Let $f:\mathbb{N} \cup \{0\} \to \mathbb{N} \cup \{0\}$ be defined by $f(0)=0$, $$f(2n+1)=2f(n)$$for $n \ge 0$ and $$f(2n)=2f(n)+1$$for $n \ge 1$ If $g(n)=f(f(n))$, prove that $g(n-g(n))=0$ for all $n \ge 0$.
Problem
Source: India Postals Set 3
Tags: algebra, functional equation
07.11.2015 16:53
utkarshgupta wrote: Let $f:\mathbb{N} \cup \{0\} \to \mathbb{N} \cup \{0\}$ be defined by $f(0)=0$, $$f(2n+1)=2f(n)$$for $n \ge 0$ and $$f(2n)=2f(n)+1$$for $n \ge 1$ If $g(n)=f(f(n))$, prove that $g(n-g(n))=0$ for all $n \ge 0$. Easy induction gives $f(n)=2^{k+1}-n-1$ $\forall n\in[2^k,2^{k+1})$ Any integer $n\ge 0$ may be written in a unique manner in one of the two forms : Either $n=2^u-2^v+t$ where $u>v\ge 0$ and $t<2^{v-1}$ Either $n=2^u-1$ where $u\ge 0$ If $n=2^u-2^v+t$ where $u>v\ge 0$ and $t<2^{v-1}$ : $f(n)=2^v-t-1$ and $g(n)=f(f(n))=t$ So $n-g(n)=2^u-2^v$ and $f(n-g(n))=2^v-1$ and $g(n-g(n))=f(2^v-1)=0$ If $n=2^u-1$ where $u\ge 0$ : $f(n)=0$ and $g(n)=f(f(n))=0$ So $n-g(n)=2^u-1$ and $f(n-g(n))=0$ and $g(n-g(n))=f(0)=0$ Q.E.D.
07.11.2015 18:09
utkarshgupta wrote: Let $f:\mathbb{N} \cup \{0\} \to \mathbb{N} \cup \{0\}$ be defined by $f(0)=0$, $$f(2n+1)=2f(n)$$for $n \ge 0$ and $$f(2n)=2f(n)+1$$for $n \ge 1$ If $g(n)=f(f(n))$, prove that $g(n-g(n))=0$ for all $n \ge 0$. In fact: the function may be described as the following: Take any non-negative integer $x$, express it in binary system, replace the 1's with 0's an vice versa, and turn it into decimal again.

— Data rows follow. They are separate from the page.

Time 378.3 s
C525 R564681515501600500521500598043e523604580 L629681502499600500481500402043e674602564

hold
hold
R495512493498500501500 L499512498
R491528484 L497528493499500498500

You end up with $f(x)$. This may be easily established by strong induction. By this description, $g(x)$ turns out to the number you get when you delete the leftmost block of 1's in the binary representation of $x$. Subtracting this from $n$ leaves only that block of 1s, followed by zeroes. If you again apply $g$ on it, even that block of 1s gets removed, so we get $0$, as desired.